The TRP performance of Zee Bangla's flagship programmes is worth understanding in some detail, because it directly determines the CPRP efficiency of any ad campaign built around those shows. Dadagiri, which benefits from Sourav Ganguly's extraordinary cultural status in Bengal, consistently ranks among the highest-rated shows on the channel; Didi No. 1, the long-running game show format, delivers strong female viewership numbers which are particularly valuable for FMCG advertising clients. The channel's daily soap programming in the prime time band drives the bulk of its weekly GRP accumulation, which is why prime time FCT on Zee Bangla commands the rates it does.

Beyond West Bengal, Zee Bangla's audience reach extends into the Bengali-speaking diaspora across urban India — Kolkata's satellite towns, parts of Jharkhand, Assam, and Tripura all contribute to the channel's total viewership universe. For brands with a pan-India campaign strategy that includes a specific Bengali market objective, Zee Bangla TV advertising offers a way to reach this audience on a single platform; the channel is available across DTH platforms and cable networks nationally, and its subscriber base on DD Free Dish adds a significant mass-market reach component that is often underestimated in urban-focused media planning discussions.

How Are GRPs and CPRP Calculated for a Zee Bangla TV Campaign?

Media planners who are new to television advertising sometimes find GRP and CPRP calculations opaque, which is understandable because the metrics are genuinely more complex than digital equivalents like CPM or CPC. A GRP — Gross Rating Point — represents one percent of the target audience exposed to an ad once; so if a 30 second TVC on Zee Bangla reaches 10 percent of the target audience in West Bengal, that single airing delivers 10 GRPs. A campaign that accumulates 300 GRPs over four weeks has, in theory, delivered an average frequency of three exposures to the entire target audience — though in practice, reach and frequency distributions are more uneven than that simple arithmetic suggests.

CPRP — Cost Per Rating Point — is calculated by dividing the total campaign cost by the total GRPs delivered, which gives a standardised efficiency metric that allows comparison across channels, dayparts, and programme environments. On Zee Bangla, the CPRP for a well-planned prime time campaign targeting the 15-plus female audience in West Bengal typically works out to somewhere between ₹4,000 and ₹8,000 per GRP, depending on the specific shows included in the plan and the volume of GRPs being purchased. Non-prime time buys can bring the CPRP down to the ₹2,000 to ₹4,000 range, which makes them attractive for reach-building campaigns where frequency is less critical.

At SmartAds, our media planning team builds GRP targets based on the campaign objective before working backwards to the budget — a discipline that most brands find more useful than starting with a budget and asking what GRPs it will buy. The FICCI-EY Media & Entertainment Report and GroupM's TYNY Report both provide useful benchmarks for regional GEC CPRP norms across Indian markets, which we use as reference points when evaluating whether a Zee Bangla rate card quote represents fair value. Our experience shows that agencies buying significant volumes of Zee Bangla FCT can negotiate CPRP rates that are 15 to 25 percent below the published rate card, which is a meaningful saving on any campaign of substance.

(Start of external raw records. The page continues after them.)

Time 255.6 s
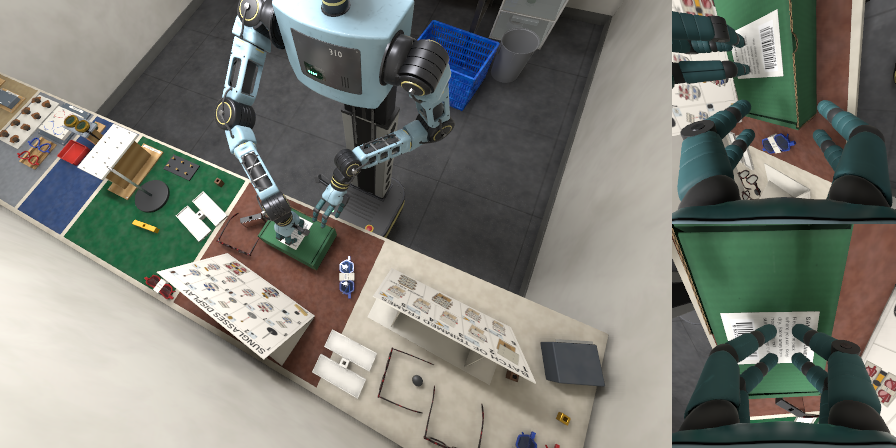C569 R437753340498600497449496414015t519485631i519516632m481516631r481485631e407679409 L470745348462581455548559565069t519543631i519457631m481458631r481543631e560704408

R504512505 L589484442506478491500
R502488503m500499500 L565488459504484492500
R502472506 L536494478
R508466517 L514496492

Zee Bangla HD vs Zee Bangla: Which Should You Advertise On?

The launch of Zee Bangla HD created a genuine strategic question for media planners that most competitor pages simply do not address with any specificity. Zee Bangla HD is a separate channel feed — not merely an upscaled version of the SD channel — which means it has its own subscriber base, its own BARC ratings universe, and its own advertising rate card. The HD subscriber base is, by definition, a more affluent and more technically engaged audience than the broader SD viewership; HD subscribers are typically urban, higher-income households which have invested in DTH platforms and HD-capable television sets, which makes Zee Bangla HD advertising particularly relevant for premium product categories.

For FMCG advertising and mass-market brand building campaigns, the SD channel remains the primary vehicle because its raw reach is substantially larger — the SD subscriber base across West Bengal dwarfs the HD subscriber base in absolute numbers, and for brands that need to maximise GRP accumulation against a broad Bengali-speaking audience target, Zee Bangla SD is where the volume lives. Zee Bangla HD advertising makes more sense as a supplementary buy for brands in categories like consumer electronics, automobiles, premium personal care, financial services, and e-commerce, where the higher-income HD audience profile aligns with the target customer definition.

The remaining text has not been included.